David and Kathy also told us that they had passed a large group of 20-something hikers, who were on a training backpack for Overland, an organization that offers hiking adventures for 5th through 12th graders in New England, the Blue Ridge, the American West, Alaska and Europe.   The group comprised maybe 15 trainee leaders in full pack, all learning the necessary skills to lead kids in outdoor adventures in the wilderness.  The young backpackers were full of excitement and enjoying the day.  They were headed south on the Long Trail while all the rest of us were headed north.

The first part of the trail is very steep, but it has some pretty amazing sights, such as this huge split boulder.  I think that's David standing in the gap.

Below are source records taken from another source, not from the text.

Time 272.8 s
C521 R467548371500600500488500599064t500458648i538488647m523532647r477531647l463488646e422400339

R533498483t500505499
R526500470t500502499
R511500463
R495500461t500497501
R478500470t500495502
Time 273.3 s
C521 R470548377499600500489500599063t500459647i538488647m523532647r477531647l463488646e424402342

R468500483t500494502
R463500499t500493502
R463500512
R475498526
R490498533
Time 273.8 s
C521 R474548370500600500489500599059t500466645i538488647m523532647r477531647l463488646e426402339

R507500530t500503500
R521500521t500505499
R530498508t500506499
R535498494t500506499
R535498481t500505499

We passed Dave and Kathy again as we crossed Hell Hollow Brook.  They had their camp all set up alongside the burbling stream.  This time I recognized them, and they greeted me warmly.  They called us "Zoey and her humans," which I took as a high compliment!

We decided to camp further on the trail.  On Tuesday, we were hiking ahead of Kathy and Dave, but we made a wrong turn.  Instead of looping back on the West Ridge Trail when we reached the Goddard Shelter on Glastenbury Mountain, we continued north on the Long Trail (the AT).  It took my humans a few hours to realize we were headed the wrong direction.  By the time we got back to Glastenbury Mountain, Dave and Kathy had set up their camp and were walking up to the summit to climb the fire tower and catch the sunset.  They said they were hoping to record a video at the top of the fire tower and post it to their blog, but the mists coming in might spoil the sunset.  We were exhausted, so we didn't join them.  Instead, we marched on, back onto the correct route and all the way to a beaver pond that lies southwest of Glastenbury Mountain on the West Ridge Trail. The beaver pond was pretty, but the mosquitos were terrible.

Meawhile, Dave and Kathy had a chance to spend some time at the Goddard Shelter with other backpackers, including some through-hikers.  This spot is a little over 2/3 of the way from the southerly terminus of the Appalachian Trail at Springer Mountain, GA, to the northern terminus at Mount Katahdin, ME.  The faster and earlier of the through-hikers are coming through now.  Kathy and Dave also met two sisters, both retired, who were visiting from Utah to hike the Long Trail.  They also chatted with a husband and wife, Gary and Edith, from Texas, who also were visiting to hike the Long Trail.  Gary and Edith had a lot of interesting stories.  They also loved their backpack gear and had some cool hammocks with mosquito netting, that they hung from two trees at Hell Hollow Brook at midday near Dave and Kathy's camp; Gary and Edith caught an hour's nap there, and then continued on north to the Goddard Shelter.  They were planning to hike even further north that day.

Because of my humans' navigation error, we had, as it turns out, a very long hike that day.  We were exhausted by the time we settled into camp at the beaver pond Tuesday night.  Wednesday was a very hot, humid day, and we had to hike on the damp (western) slope of Bald Mountain and its ridges.  It was so overgrown with ferns and shrubs, I lost sight of my humans in a few spots.  It really started to drag us down, and Dusty's father Derek wasn't doing well at all.  This was a long hard hike for him.  Dave and Kathy passed us (again!); by this time we were old friends and I wagged my tail and ran up to them to greet them, lick their hands, and all those dog things.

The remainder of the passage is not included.